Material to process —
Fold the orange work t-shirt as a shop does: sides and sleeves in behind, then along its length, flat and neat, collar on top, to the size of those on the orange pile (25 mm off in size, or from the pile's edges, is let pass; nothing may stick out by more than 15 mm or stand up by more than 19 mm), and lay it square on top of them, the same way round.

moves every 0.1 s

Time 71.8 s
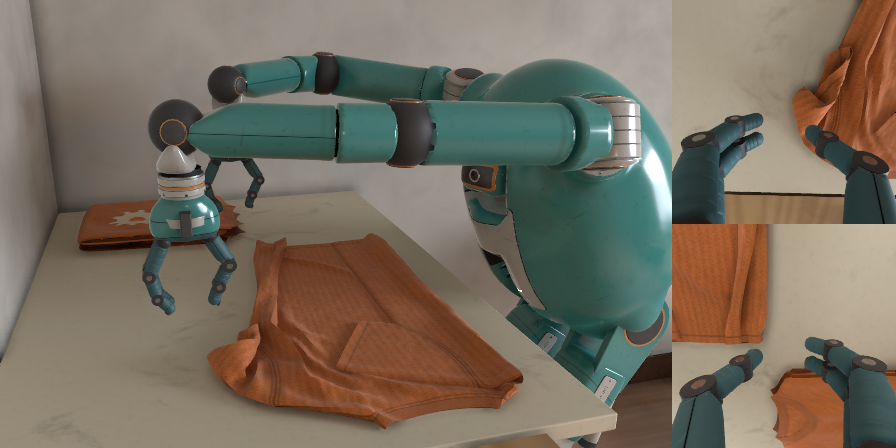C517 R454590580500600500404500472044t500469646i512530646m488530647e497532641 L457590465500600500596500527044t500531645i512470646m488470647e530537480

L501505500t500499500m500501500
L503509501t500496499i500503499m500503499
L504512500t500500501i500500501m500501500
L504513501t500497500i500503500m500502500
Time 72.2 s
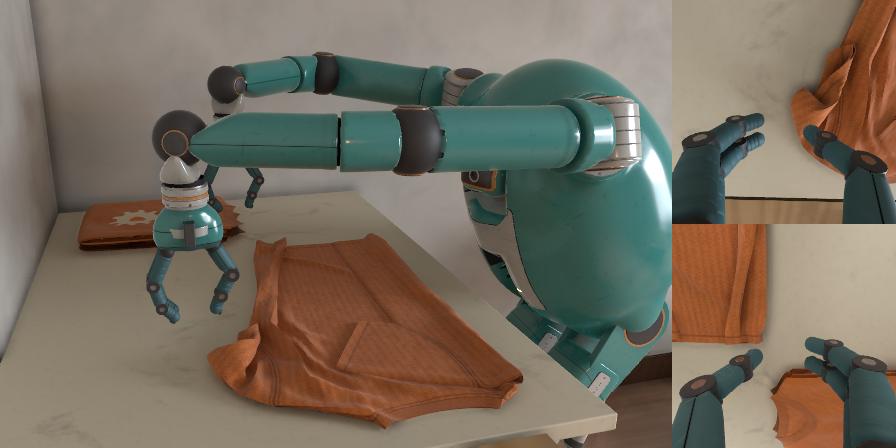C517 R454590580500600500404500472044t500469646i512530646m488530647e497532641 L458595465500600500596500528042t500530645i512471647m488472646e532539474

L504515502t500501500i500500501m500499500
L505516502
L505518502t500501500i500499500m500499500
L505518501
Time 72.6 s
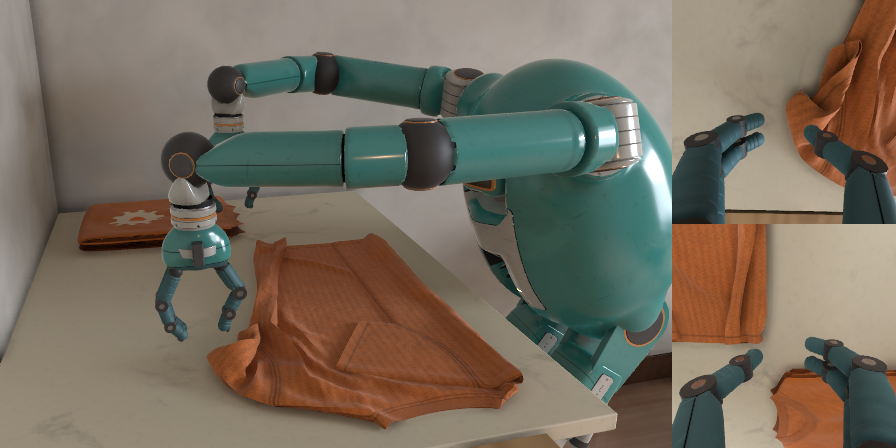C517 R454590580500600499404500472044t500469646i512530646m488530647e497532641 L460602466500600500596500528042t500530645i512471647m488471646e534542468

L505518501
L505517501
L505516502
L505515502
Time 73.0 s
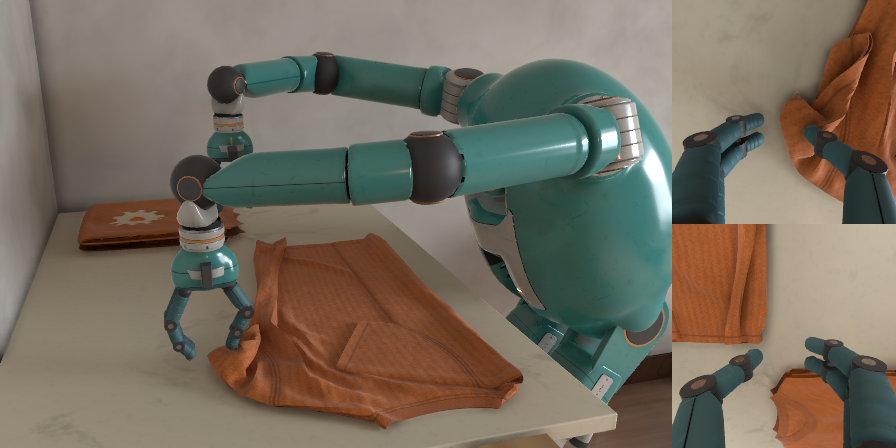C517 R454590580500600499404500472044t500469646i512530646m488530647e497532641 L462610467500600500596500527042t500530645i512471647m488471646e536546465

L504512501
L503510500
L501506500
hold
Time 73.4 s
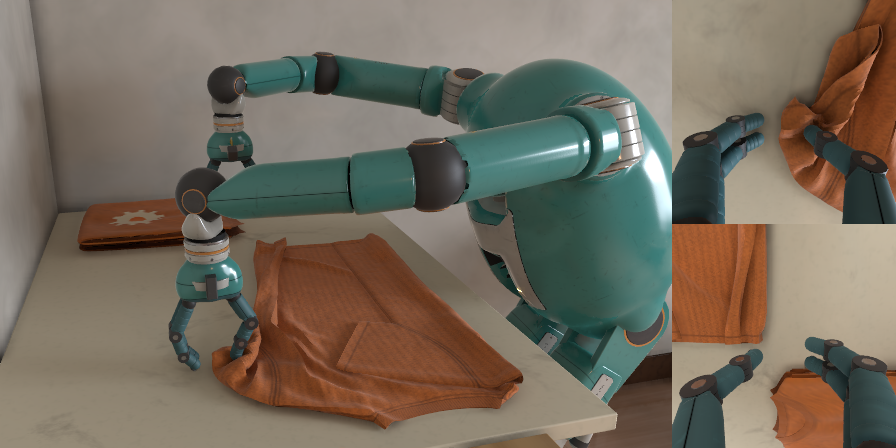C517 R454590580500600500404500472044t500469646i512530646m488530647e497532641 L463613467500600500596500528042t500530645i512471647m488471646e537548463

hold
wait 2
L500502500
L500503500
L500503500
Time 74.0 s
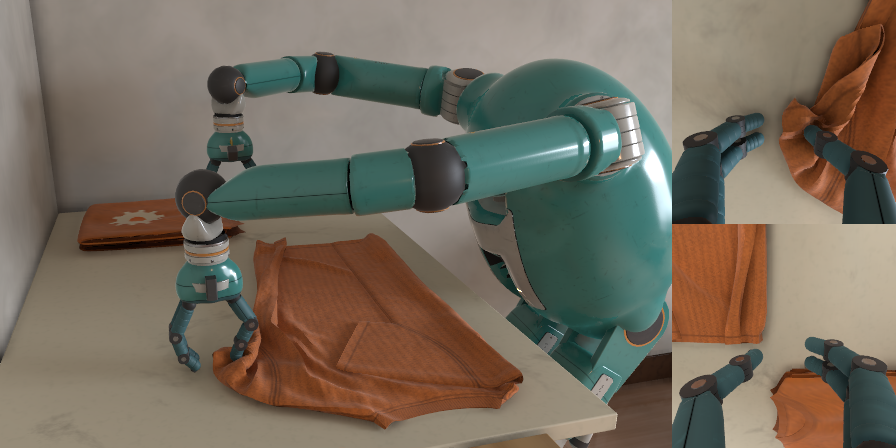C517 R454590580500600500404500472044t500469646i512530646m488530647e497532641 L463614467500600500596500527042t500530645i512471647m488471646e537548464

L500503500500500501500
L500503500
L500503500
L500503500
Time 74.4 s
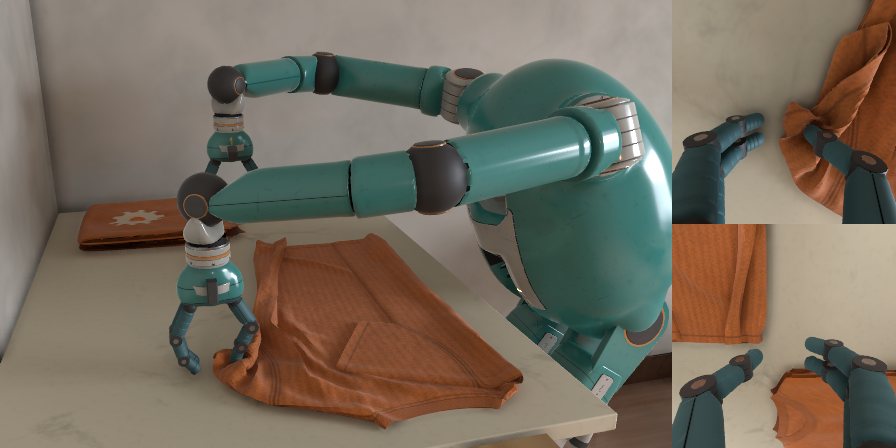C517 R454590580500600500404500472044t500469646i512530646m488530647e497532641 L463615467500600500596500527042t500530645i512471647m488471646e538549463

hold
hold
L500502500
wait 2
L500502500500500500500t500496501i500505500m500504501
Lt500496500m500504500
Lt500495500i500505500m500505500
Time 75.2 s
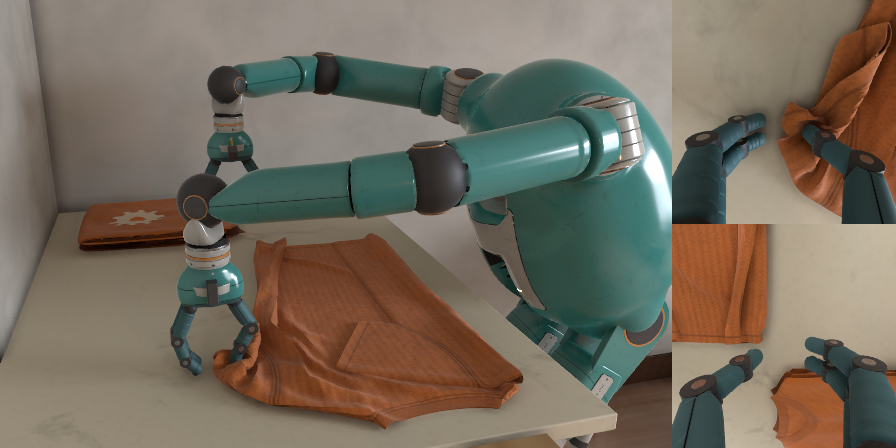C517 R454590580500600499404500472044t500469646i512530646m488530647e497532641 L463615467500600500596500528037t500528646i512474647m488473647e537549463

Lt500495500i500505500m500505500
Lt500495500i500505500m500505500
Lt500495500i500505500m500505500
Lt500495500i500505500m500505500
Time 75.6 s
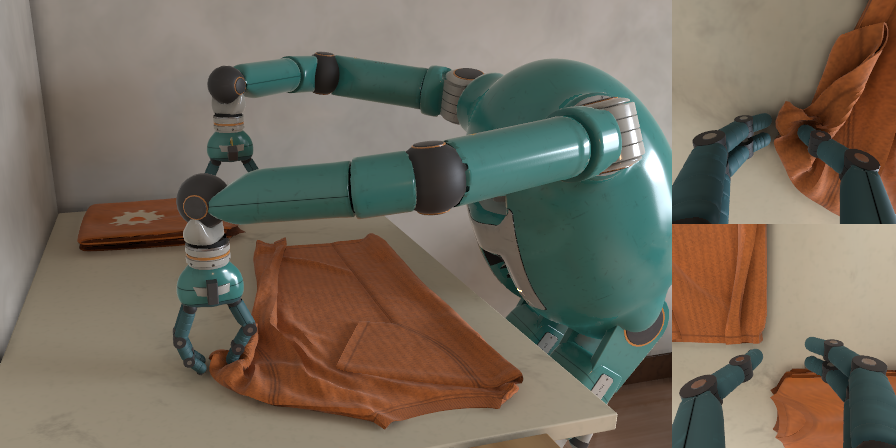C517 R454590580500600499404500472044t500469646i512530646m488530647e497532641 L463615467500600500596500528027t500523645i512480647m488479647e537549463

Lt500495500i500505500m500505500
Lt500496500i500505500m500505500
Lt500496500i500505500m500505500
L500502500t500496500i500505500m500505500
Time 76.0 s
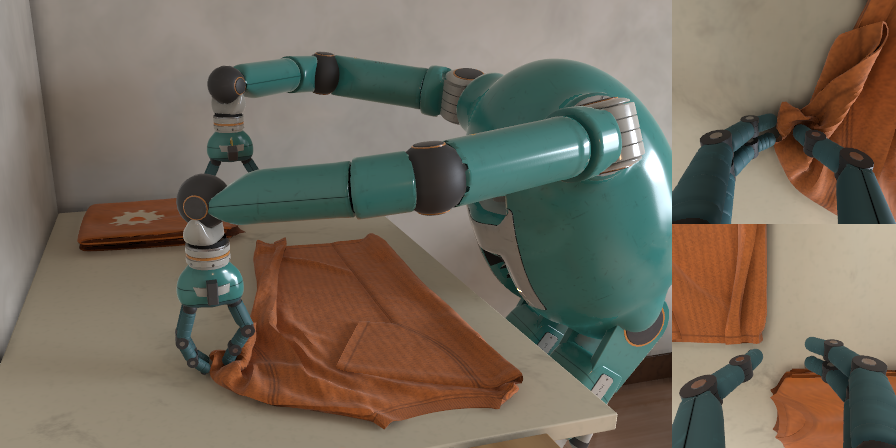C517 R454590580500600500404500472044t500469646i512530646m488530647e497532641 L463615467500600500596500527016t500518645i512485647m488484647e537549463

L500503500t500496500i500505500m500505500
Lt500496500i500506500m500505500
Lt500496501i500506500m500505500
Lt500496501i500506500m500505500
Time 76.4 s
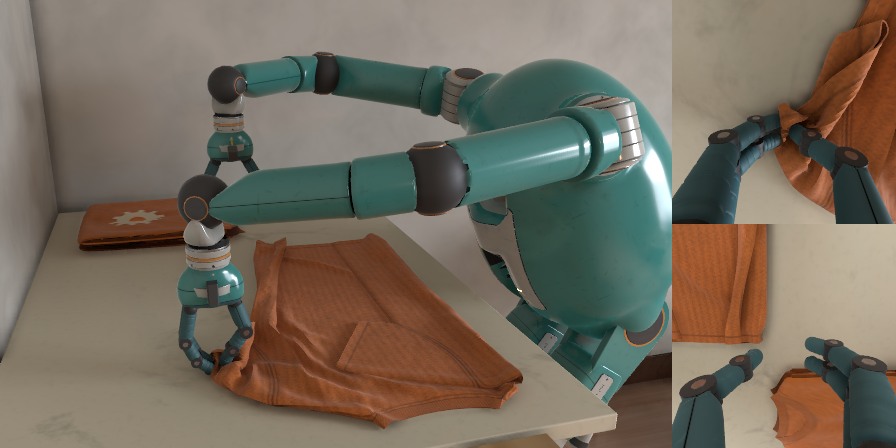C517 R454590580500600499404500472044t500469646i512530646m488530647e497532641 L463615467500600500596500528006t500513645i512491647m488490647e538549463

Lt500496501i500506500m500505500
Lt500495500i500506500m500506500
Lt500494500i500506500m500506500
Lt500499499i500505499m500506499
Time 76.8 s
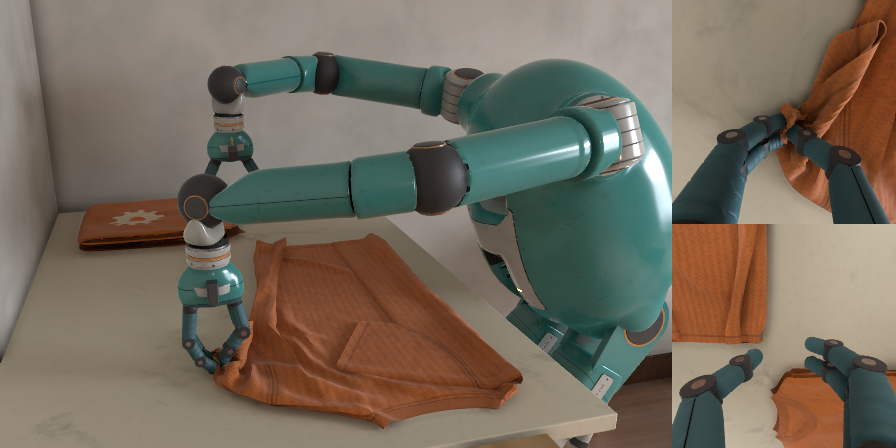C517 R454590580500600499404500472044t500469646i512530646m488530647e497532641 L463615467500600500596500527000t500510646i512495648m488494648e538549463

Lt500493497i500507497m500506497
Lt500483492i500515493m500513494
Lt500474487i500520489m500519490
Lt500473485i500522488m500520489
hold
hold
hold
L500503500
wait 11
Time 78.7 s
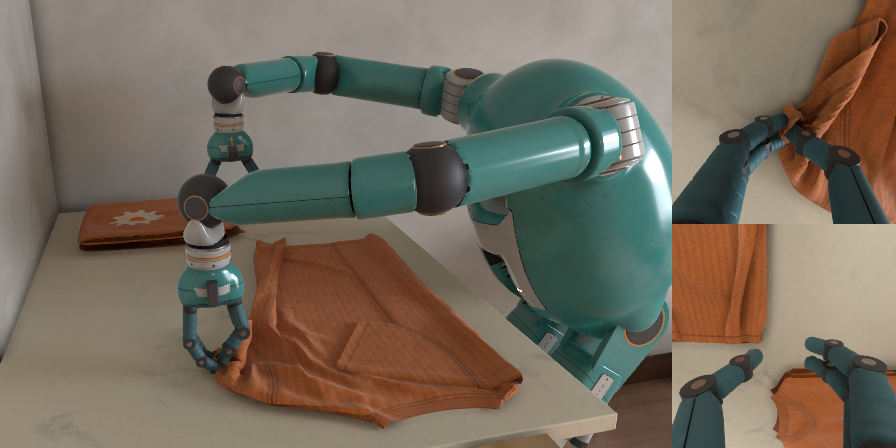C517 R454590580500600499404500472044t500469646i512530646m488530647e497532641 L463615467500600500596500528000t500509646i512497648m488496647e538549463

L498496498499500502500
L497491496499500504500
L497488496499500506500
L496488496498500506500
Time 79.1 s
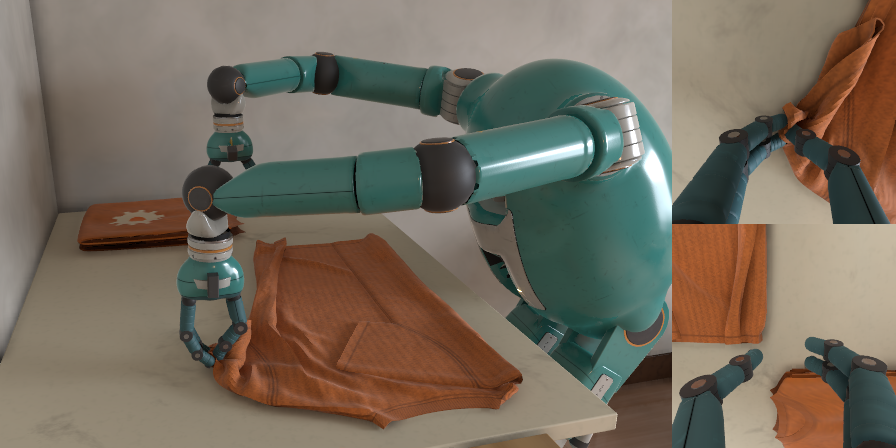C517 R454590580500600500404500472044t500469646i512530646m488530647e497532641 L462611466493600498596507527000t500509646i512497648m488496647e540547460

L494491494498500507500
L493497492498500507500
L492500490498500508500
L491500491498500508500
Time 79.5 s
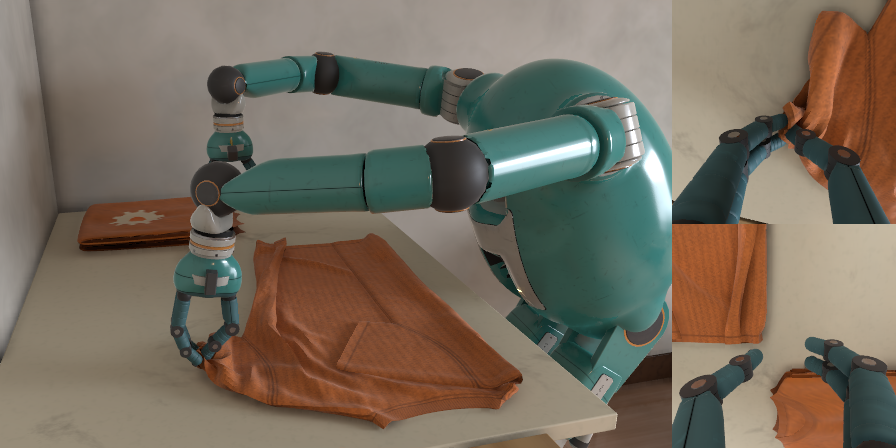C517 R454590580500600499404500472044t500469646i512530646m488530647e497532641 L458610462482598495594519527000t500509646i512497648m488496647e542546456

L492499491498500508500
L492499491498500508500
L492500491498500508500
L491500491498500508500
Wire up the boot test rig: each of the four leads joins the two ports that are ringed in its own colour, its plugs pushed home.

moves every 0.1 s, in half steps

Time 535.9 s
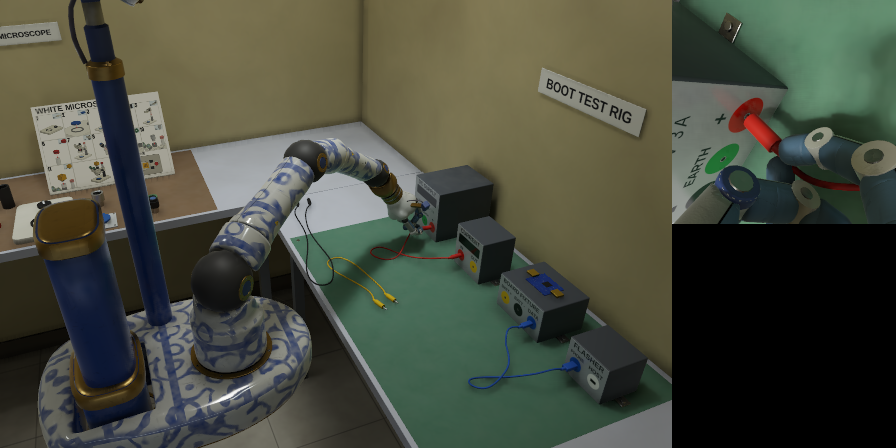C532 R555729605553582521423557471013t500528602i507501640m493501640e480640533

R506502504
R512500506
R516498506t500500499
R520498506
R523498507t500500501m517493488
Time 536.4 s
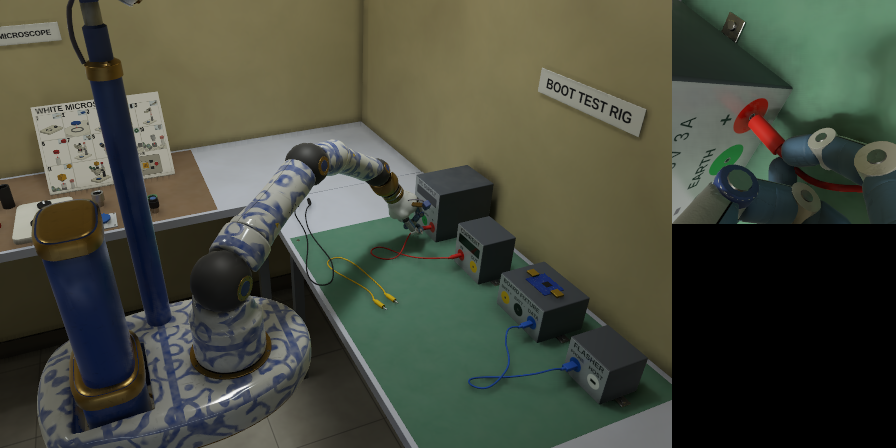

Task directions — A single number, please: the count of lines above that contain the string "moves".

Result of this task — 2